When the bitstream uses default (flat) scaling, no IQMatrixBuffer
arrives [...]

Earlier draft of this patch unconditionally omitted SCALING_MATRIX in
FRAME_BASED. That's corpus-correct (bbb has no explicit scaling
lists) but the wrong predicate: the kernel-side gating is by
"matrix-supplied vs. not," not by decode mode. Streams that signal
explicit scaling lists must submit SCALING_MATRIX in either mode.

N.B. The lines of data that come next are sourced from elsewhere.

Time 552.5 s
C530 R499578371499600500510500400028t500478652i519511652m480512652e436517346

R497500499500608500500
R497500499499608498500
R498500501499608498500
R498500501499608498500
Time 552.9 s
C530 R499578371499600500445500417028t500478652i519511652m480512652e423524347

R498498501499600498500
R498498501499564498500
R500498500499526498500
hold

Contract verification (audit_0008_decode_params_2026-05-01.md +
hantro_h264.c::assemble_scaling_list): the kernel uses the supplied
matrix when SCALING_MATRIX is in the control batch and falls back
to spec-defined defaults when absent. Mode-independent.
</code>

What this gets right:

  * **Contract first** — per-control rules cited from kernel doc (''ext-ctrls-codec-stateless.rst:752''), kernel driver (''hantro_h264.c::assemble_scaling_list''), and sibling implementation (gst-plugins-bad commit 9e3e775) //before// any patch hunks.
  * **Corpus-correct ≠ spec-correct, called out by name** — the rejected predicate ("omit SCALING_MATRIX in FRAME_BASED") //did// match the BBB baseline. It still got rejected, because the contract said the gate is "matrix-supplied vs. not," not "decode mode." This is exactly the Phase 3-derived-implementation trap.
  * **Then** the diff implements one branch per contract clause: SPS/PPS/DECODE_PARAMS always, SCALING_MATRIX iff ''matrix_set'', SLICE_PARAMS iff SLICE_BASED, PRED_WEIGHTS iff SLICE_BASED + ''V4L2_H264_CTRL_PRED_WEIGHTS_REQUIRED''.

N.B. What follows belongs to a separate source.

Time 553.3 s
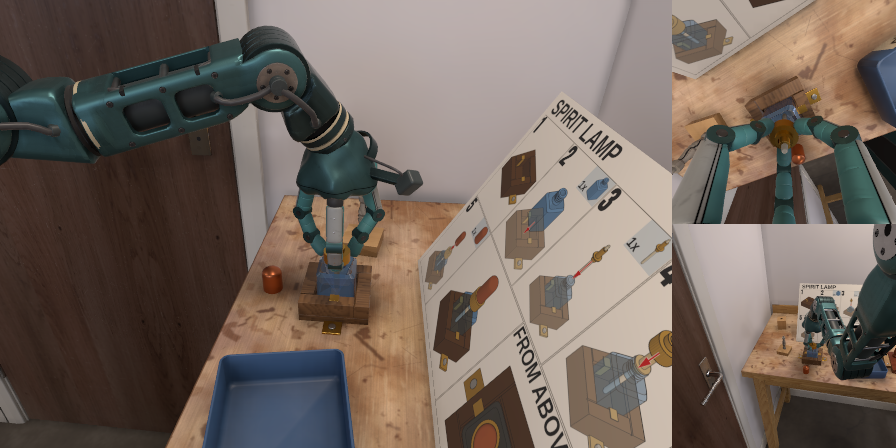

Mirror format anywhere reviewable: PR description, commit message body, plan section, or a header comment block. The shape is //contract clauses with citations → code that maps 1:1 to those clauses//.

===== Phase 7 — Verification Measurements =====

Repeat measurements from Phase 3. Compare explicitly against baseline.

  * **If the delta does not match Phase 4's prediction → loop back to Phase 4** (re-plan). Do not declare success when the numbers say otherwise; an unexplained delta is a finding, not a footnote.

===== Phase 8 — Memory Update =====

Loop terminates here. Distill the lesson into a memory entry — what was the mistake the loop caught, what's the rule that would shorten the next cycle. Do not let the lesson rot in chat history.

===== Loopback edges (summary) =====

  * Phase 3 → Phase 1 (metric was wrong)
  * Phase 7 → Phase 4 (plan didn't deliver predicted delta)
  * Phase 8 closes the loop

===== Why this exists =====

Several recurring failures in prior work codify into individual rules — observer-first, simulate-before-flash, three-strikes-then-verify, "trust eyes not vibes," scope-strictly-to-plan, no-fake-dry-run. Those are all symptoms; this loop is the structural fix. Use it as the spine and let those rules show up as rejection patterns inside the appropriate phases.